VW, Nissan Rev Up Tennessee Auto Industry

Volkswagen's Chattanooga, TN Plant
Volkswagen's Chattanooga, TN Plant
The Volkswagen plant in Chattanooga, TN cements Tennessee as a center of what has been described as America’s new Auto Belt.

The road ahead for the auto industry in Tennessee is paved with new investment, new jobs and new opportunities.

The May 2011 opening of the $1 billion Volkswagen plant in Chattanooga cements Tennessee as a center of what has been described as America’s new Auto Belt. The Chattanooga Volkswagen plant will employ 2,000 workers and produce an estimated 150,000 cars annually, generating about $12 billion in income growth and an extra 9,500 jobs for the East Tennessee economy.

The Chattanooga region is the right place for the Volkswagen plant, says Tim Spires, president/CEO of the Chattanooga Manufacturers Association.

“Our location is ideal and our strong workforce is capable of meeting the needs of advanced manufacturing techniques that Volkswagen and their suppliers require," he says.

Tennessee’s rise in the auto industry began with Nissan’s construction of its plant in Smyrna, Tenn., in the 1980s – a project that put Tennessee on the map as a good place to build cars.

Suppliers Create Thousands of Jobs

“Tennessee's location gives it a strategic advantage,” says John Bradley, senior vice president of economic development for the Tennessee Valley Authority. “Nissan, VW and GM all have major automotive operations in the state, and Tennessee enjoys close proximity to other auto assembly plants within a few hours of the state's borders. That concentration makes Tennessee a natural for the location of new auto suppliers and continued expansions by existing suppliers.”

Indeed. In just the first six months of 2011, four automotive-related industries announced new investment in the state, adding to the nearly 900 automotive-related enterprises already employing more than 105,000 workers.
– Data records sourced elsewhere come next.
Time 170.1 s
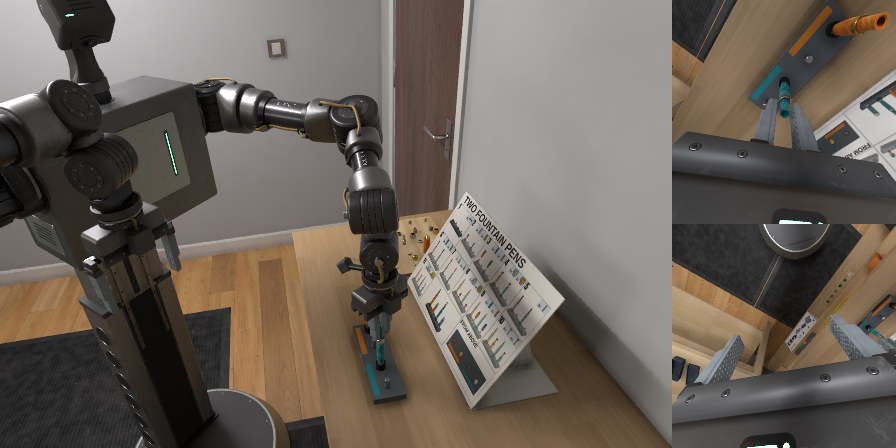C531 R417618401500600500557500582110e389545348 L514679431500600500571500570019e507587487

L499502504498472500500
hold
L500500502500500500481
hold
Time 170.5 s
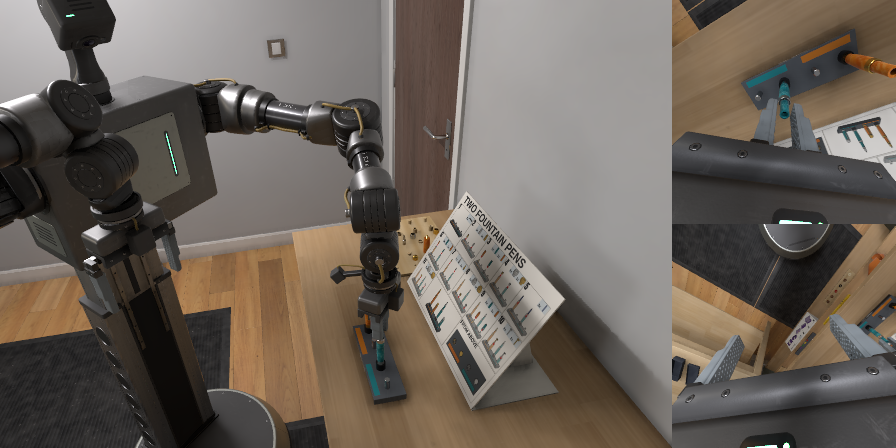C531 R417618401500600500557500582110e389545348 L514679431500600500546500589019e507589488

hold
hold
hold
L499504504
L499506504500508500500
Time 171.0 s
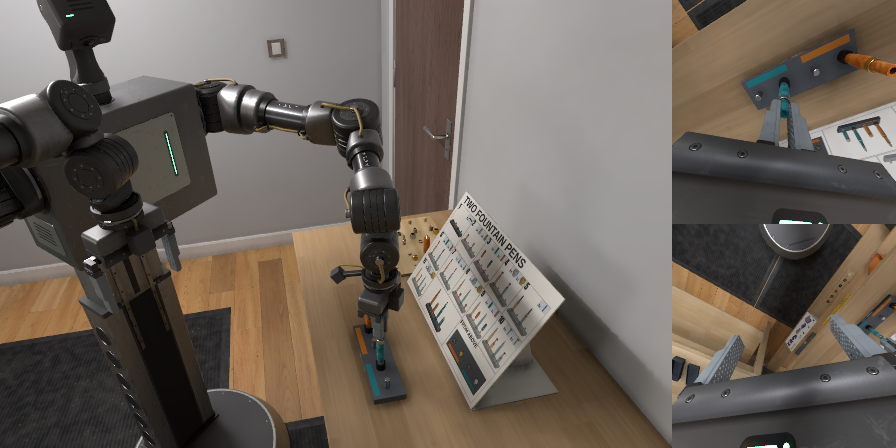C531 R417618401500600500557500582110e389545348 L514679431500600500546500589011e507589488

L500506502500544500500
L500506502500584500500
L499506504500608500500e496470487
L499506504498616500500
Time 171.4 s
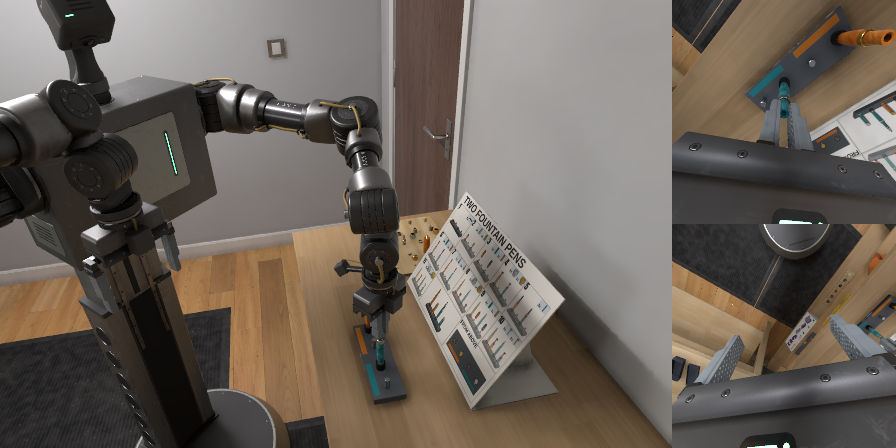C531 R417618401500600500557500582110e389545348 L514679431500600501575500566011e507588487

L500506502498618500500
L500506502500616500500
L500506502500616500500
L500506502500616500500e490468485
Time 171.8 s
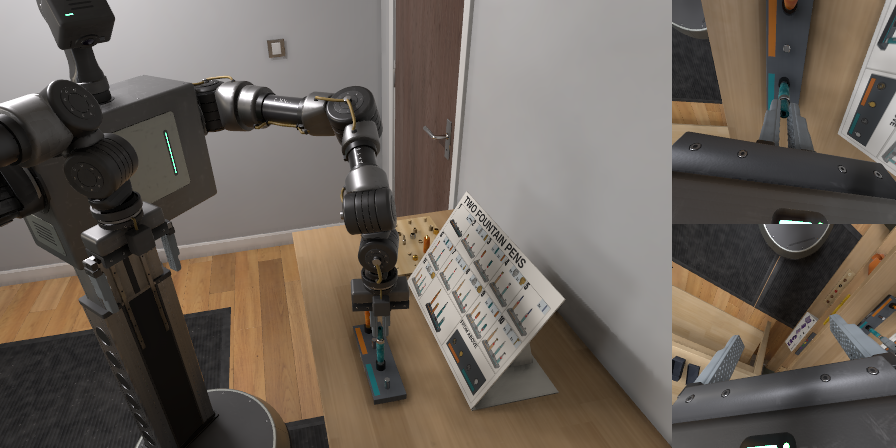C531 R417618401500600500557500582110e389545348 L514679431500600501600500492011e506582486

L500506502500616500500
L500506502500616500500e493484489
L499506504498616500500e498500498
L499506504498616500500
“From their base in Tennessee, these suppliers can easily access multiple customers, as well as cut their transportation costs when contracting with other tier suppliers,” Bradley says. “Conversely, Tennessee's high concentration of suppliers makes it attractive for future assembly plant operations. So, there is this clustering that provides great synergy between supplier and supplier, and between supplier and assembly operator.”

Economic development publication Business Facilities in its annual State Rankings Report in 2011 named Tennessee the No. 1 state in the nation for automotive manufacturing strength, the second consecutive year the Volunteer State received that recognition.

"With new VWs rolling off the assembly line at a world-class, energy-efficient manufacturing facility and top-tier suppliers lining up to set up operations in the Chattanooga area, Tennessee has cemented its position as the top automotive powerhouse in the U.S.," Business Facilities said in its report.

Companies Invest and Expand

That synergy creates a ripple effect of new investment and new jobs:

  • SL America, an automotive parts supplier for GM, is expanding its Clinton plant for the fourth time in a decade. The $14 million expansion will create 100 new jobs.

  • DLH Industries, specializing in air and fluid management assemblies, will begin manufacturing in the fall in Bristol and is expected to create 75 jobs over the next two years.

  • Tottser-Iroquois Industries will create 25 jobs in La Vergne to provide stampings and assemblies to the automotive industry.

  • Valeo will produce front-end modules for Nissan in its $5.4 million plant in Smyrna, which will create 63 jobs within the first year.

  • Koyo Corp. of USA, a Japanese company located in Washington County, is investing $30 million in an expansion that will double its workforce to 125 by 2014. The company produces taper roller bearings used in vehicle axle and transmission systems.

In addition, in 2012 production will start in Tennessee on the Nissan LEAF, a zero-emission, all-electric vehicle, and the lithium-ion batteries that will power it. Side-by-side plants in Smyrna will employ more than 1,300 workers and turn out 150,000 electric cars and 200,000 advanced-technology batteries annually.

Meanwhile, GM is investing $32 million in its Spring Hill engine plant to support the acceleration of the 2013 Chevrolet Malibu. The investment will create or retain 63 positions in the community.